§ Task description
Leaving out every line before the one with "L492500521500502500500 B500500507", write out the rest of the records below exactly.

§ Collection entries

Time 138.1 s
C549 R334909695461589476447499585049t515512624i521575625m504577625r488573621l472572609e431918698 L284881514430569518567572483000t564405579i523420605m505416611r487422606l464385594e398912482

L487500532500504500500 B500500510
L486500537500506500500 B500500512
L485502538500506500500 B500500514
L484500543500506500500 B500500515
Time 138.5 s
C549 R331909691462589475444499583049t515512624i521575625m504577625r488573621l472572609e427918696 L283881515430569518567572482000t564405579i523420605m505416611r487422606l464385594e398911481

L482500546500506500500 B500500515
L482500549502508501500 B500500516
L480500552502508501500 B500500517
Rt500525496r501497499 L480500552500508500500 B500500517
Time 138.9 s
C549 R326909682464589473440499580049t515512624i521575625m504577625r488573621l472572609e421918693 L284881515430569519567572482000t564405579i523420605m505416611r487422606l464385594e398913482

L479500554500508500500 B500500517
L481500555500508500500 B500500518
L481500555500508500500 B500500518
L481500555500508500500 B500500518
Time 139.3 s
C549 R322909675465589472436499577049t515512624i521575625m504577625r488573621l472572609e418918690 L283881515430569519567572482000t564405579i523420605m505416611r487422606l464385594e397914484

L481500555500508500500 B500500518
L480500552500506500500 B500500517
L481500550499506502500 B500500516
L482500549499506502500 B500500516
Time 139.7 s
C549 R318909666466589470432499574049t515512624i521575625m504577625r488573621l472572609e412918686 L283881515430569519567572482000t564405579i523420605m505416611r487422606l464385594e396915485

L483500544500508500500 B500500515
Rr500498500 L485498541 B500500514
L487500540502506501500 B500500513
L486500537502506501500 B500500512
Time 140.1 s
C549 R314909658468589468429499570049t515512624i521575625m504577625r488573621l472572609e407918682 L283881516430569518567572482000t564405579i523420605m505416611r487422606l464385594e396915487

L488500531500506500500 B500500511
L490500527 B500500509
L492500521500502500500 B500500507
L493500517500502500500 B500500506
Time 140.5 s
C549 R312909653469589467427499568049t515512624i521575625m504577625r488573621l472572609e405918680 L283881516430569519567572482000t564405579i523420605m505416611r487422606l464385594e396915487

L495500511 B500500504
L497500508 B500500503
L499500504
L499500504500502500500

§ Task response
L492500521500502500500 B500500507
L493500517500502500500 B500500506
Time 140.5 s
C549 R312909653469589467427499568049t515512624i521575625m504577625r488573621l472572609e405918680 L283881516430569519567572482000t564405579i523420605m505416611r487422606l464385594e396915487

L495500511 B500500504
L497500508 B500500503
L499500504
L499500504500502500500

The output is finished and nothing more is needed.